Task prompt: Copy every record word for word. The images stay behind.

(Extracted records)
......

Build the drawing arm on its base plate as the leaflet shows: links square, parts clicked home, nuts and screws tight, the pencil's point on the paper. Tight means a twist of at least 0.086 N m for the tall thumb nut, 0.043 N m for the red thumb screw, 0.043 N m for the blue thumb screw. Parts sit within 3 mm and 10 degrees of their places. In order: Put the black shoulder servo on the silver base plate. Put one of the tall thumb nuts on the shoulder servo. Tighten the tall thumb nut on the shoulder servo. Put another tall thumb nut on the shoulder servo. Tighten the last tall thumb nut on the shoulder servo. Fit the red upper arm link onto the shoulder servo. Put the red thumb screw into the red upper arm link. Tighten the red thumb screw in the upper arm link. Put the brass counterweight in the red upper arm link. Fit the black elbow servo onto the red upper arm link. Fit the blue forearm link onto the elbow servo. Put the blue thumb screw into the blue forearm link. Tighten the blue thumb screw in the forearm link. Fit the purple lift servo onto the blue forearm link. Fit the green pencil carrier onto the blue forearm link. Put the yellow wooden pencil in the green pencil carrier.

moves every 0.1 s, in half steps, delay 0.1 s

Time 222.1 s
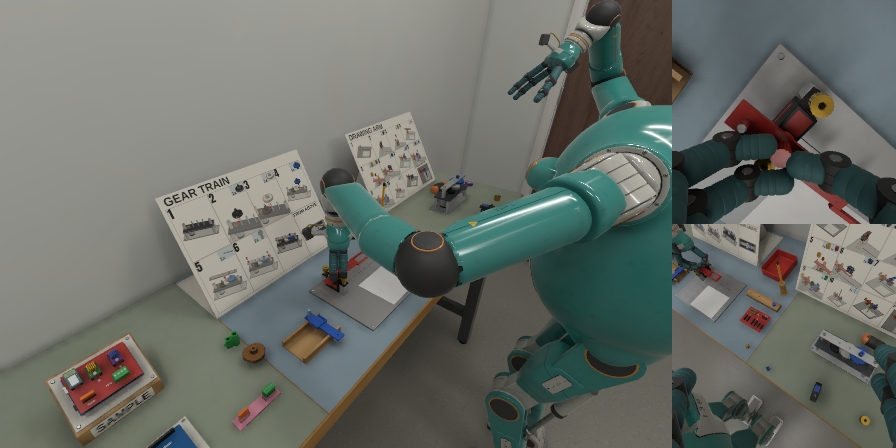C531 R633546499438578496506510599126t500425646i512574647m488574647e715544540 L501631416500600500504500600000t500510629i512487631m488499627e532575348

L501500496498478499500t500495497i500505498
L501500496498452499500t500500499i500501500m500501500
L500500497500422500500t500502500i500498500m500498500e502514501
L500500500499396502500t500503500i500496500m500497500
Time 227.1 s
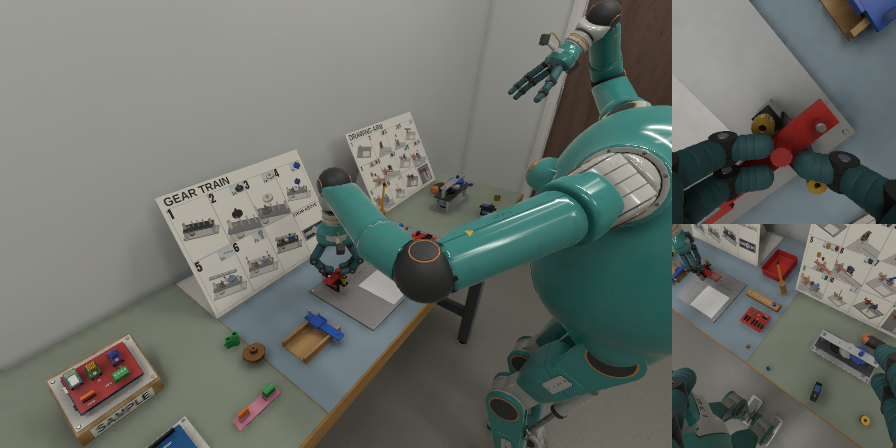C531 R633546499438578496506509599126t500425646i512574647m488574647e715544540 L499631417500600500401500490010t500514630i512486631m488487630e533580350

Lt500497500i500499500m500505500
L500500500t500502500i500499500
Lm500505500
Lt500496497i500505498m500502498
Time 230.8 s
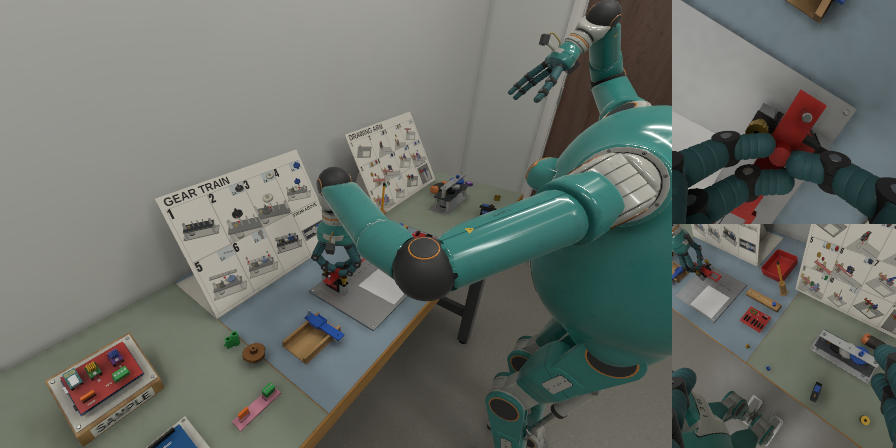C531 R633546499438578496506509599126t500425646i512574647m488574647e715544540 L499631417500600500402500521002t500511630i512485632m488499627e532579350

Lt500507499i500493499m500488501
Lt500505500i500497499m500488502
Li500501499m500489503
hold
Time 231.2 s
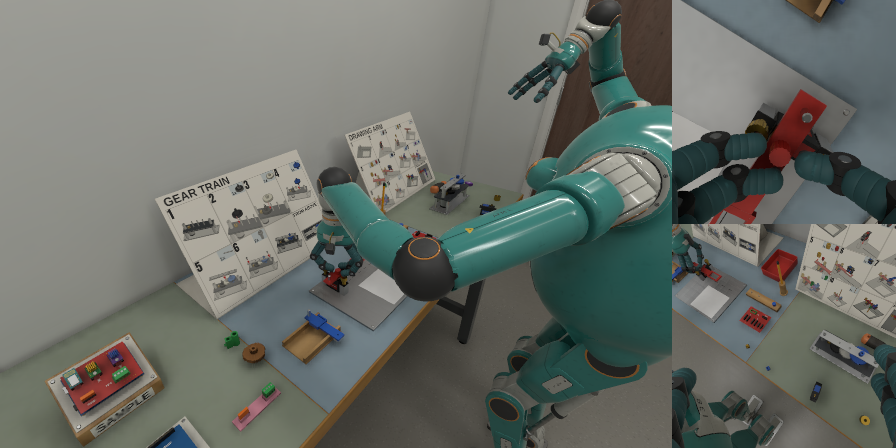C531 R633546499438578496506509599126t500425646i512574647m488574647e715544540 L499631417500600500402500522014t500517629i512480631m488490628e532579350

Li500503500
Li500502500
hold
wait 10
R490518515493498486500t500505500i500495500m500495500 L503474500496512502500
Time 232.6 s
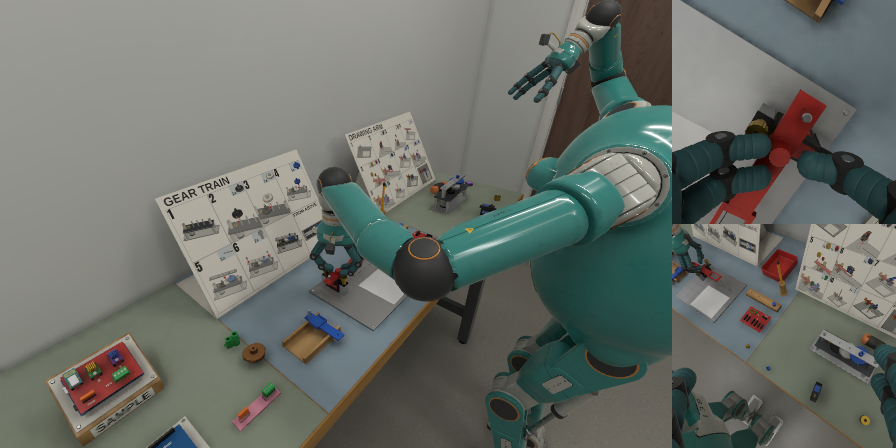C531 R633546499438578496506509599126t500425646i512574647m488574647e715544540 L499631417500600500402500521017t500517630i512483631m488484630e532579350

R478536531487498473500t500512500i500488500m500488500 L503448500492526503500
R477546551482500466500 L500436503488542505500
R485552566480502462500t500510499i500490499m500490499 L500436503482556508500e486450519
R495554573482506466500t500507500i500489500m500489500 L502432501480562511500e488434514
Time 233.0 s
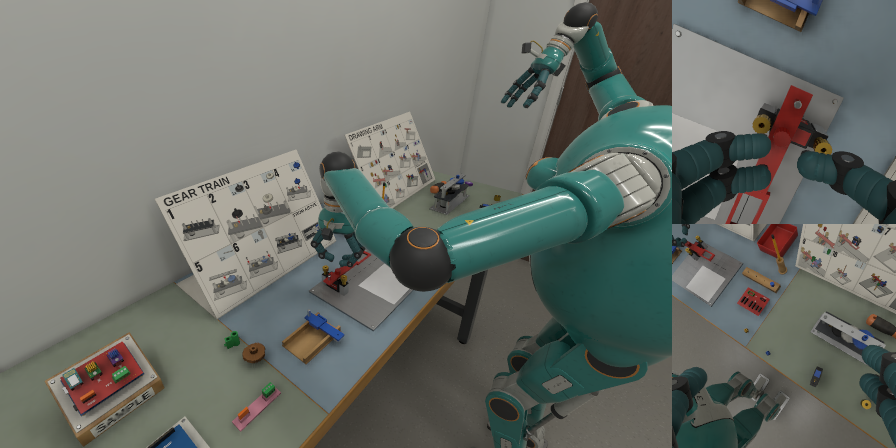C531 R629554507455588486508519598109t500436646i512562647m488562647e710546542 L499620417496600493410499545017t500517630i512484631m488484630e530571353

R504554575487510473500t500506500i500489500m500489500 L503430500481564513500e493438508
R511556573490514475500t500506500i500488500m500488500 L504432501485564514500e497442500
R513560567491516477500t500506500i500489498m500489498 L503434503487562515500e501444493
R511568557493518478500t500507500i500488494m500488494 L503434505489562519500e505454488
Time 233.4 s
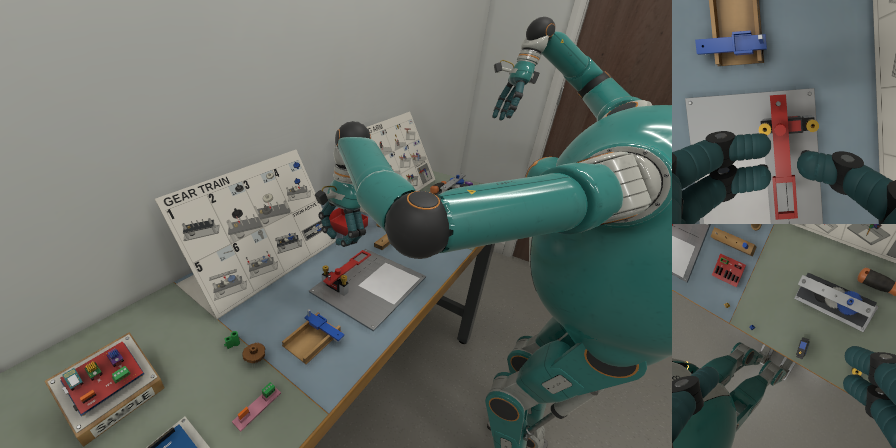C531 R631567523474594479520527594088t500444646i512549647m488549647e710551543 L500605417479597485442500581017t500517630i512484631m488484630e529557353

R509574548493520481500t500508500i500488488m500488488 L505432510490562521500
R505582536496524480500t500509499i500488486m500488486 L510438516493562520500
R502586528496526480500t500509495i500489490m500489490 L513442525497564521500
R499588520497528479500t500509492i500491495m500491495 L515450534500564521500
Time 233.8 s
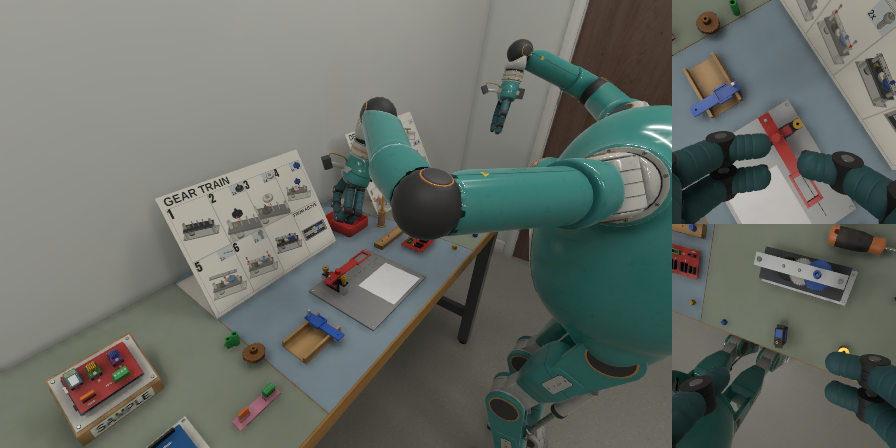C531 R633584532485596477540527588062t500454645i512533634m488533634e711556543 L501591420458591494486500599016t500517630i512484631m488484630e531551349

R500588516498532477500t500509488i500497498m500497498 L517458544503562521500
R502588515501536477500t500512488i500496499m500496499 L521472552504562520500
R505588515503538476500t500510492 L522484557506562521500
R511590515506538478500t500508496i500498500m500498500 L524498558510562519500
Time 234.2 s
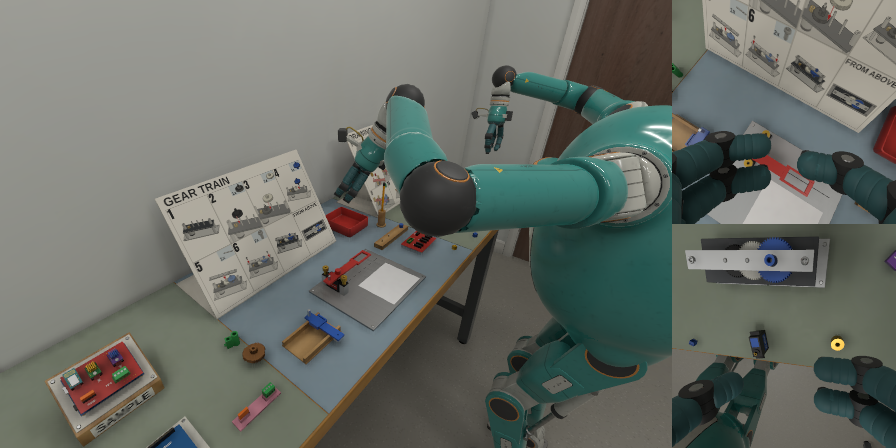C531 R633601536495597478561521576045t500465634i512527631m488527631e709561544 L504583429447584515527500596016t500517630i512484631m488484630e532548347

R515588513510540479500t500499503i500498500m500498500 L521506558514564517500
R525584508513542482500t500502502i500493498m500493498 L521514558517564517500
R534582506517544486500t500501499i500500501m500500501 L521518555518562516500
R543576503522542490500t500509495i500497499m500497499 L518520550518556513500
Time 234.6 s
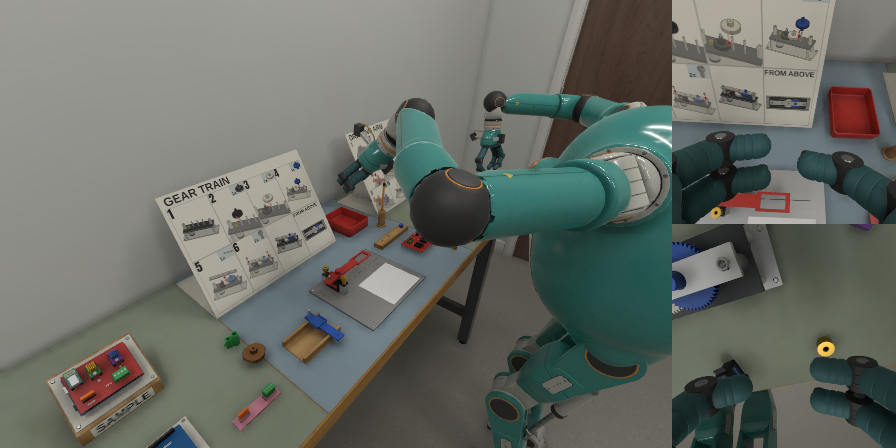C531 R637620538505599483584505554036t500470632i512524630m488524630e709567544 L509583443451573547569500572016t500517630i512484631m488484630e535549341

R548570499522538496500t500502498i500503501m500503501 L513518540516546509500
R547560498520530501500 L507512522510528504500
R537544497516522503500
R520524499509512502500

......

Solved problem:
Build the drawing arm on its base plate as the leaflet shows: links square, parts clicked home, nuts and screws tight, the pencil's point on the paper. Tight means a twist of at least 0.086 N m for the tall thumb nut, 0.043 N m for the red thumb screw, 0.043 N m for the blue thumb screw. Parts sit within 3 mm and 10 degrees of their places. In order: Put the black shoulder servo on the silver base plate. Put one of the tall thumb nuts on the shoulder servo. Tighten the tall thumb nut on the shoulder servo. Put another tall thumb nut on the shoulder servo. Tighten the last tall thumb nut on the shoulder servo. Fit the red upper arm link onto the shoulder servo. Put the red thumb screw into the red upper arm link. Tighten the red thumb screw in the upper arm link. Put the brass counterweight in the red upper arm link. Fit the black elbow servo onto the red upper arm link. Fit the blue forearm link onto the elbow servo. Put the blue thumb screw into the blue forearm link. Tighten the blue thumb screw in the forearm link. Fit the purple lift servo onto the blue forearm link. Fit the green pencil carrier onto the blue forearm link. Put the yellow wooden pencil in the green pencil carrier.

moves every 0.1 s, in half steps, delay 0.1 s

Time 222.1 s
C531 R633546499438578496506510599126t500425646i512574647m488574647e715544540 L501631416500600500504500600000t500510629i512487631m488499627e532575348

L501500496498478499500t500495497i500505498
L501500496498452499500t500500499i500501500m500501500
L500500497500422500500t500502500i500498500m500498500e502514501
L500500500499396502500t500503500i500496500m500497500
Time 227.1 s
C531 R633546499438578496506509599126t500425646i512574647m488574647e715544540 L499631417500600500401500490010t500514630i512486631m488487630e533580350

Lt500497500i500499500m500505500
L500500500t500502500i500499500
Lm500505500
Lt500496497i500505498m500502498
Time 230.8 s
C531 R633546499438578496506509599126t500425646i512574647m488574647e715544540 L499631417500600500402500521002t500511630i512485632m488499627e532579350

Lt500507499i500493499m500488501
Lt500505500i500497499m500488502
Li500501499m500489503
hold
Time 231.2 s
C531 R633546499438578496506509599126t500425646i512574647m488574647e715544540 L499631417500600500402500522014t500517629i512480631m488490628e532579350

Li500503500
Li500502500
hold
wait 10
R490518515493498486500t500505500i500495500m500495500 L503474500496512502500
Time 232.6 s
C531 R633546499438578496506509599126t500425646i512574647m488574647e715544540 L499631417500600500402500521017t500517630i512483631m488484630e532579350

R478536531487498473500t500512500i500488500m500488500 L503448500492526503500
R477546551482500466500 L500436503488542505500
R485552566480502462500t500510499i500490499m500490499 L500436503482556508500e486450519
R495554573482506466500t500507500i500489500m500489500 L502432501480562511500e488434514
Time 233.0 s
C531 R629554507455588486508519598109t500436646i512562647m488562647e710546542 L499620417496600493410499545017t500517630i512484631m488484630e530571353

R504554575487510473500t500506500i500489500m500489500 L503430500481564513500e493438508
R511556573490514475500t500506500i500488500m500488500 L504432501485564514500e497442500
R513560567491516477500t500506500i500489498m500489498 L503434503487562515500e501444493
R511568557493518478500t500507500i500488494m500488494 L503434505489562519500e505454488
Time 233.4 s
C531 R631567523474594479520527594088t500444646i512549647m488549647e710551543 L500605417479597485442500581017t500517630i512484631m488484630e529557353

R509574548493520481500t500508500i500488488m500488488 L505432510490562521500
R505582536496524480500t500509499i500488486m500488486 L510438516493562520500
R502586528496526480500t500509495i500489490m500489490 L513442525497564521500
R499588520497528479500t500509492i500491495m500491495 L515450534500564521500
Time 233.8 s
C531 R633584532485596477540527588062t500454645i512533634m488533634e711556543 L501591420458591494486500599016t500517630i512484631m488484630e531551349

R500588516498532477500t500509488i500497498m500497498 L517458544503562521500
R502588515501536477500t500512488i500496499m500496499 L521472552504562520500
R505588515503538476500t500510492 L522484557506562521500
R511590515506538478500t500508496i500498500m500498500 L524498558510562519500
Time 234.2 s
C531 R633601536495597478561521576045t500465634i512527631m488527631e709561544 L504583429447584515527500596016t500517630i512484631m488484630e532548347

R515588513510540479500t500499503i500498500m500498500 L521506558514564517500
R525584508513542482500t500502502i500493498m500493498 L521514558517564517500
R534582506517544486500t500501499i500500501m500500501 L521518555518562516500
R543576503522542490500t500509495i500497499m500497499 L518520550518556513500
Time 234.6 s
C531 R637620538505599483584505554036t500470632i512524630m488524630e709567544 L509583443451573547569500572016t500517630i512484631m488484630e535549341

R548570499522538496500t500502498i500503501m500503501 L513518540516546509500
R547560498520530501500 L507512522510528504500
R537544497516522503500
R520524499509512502500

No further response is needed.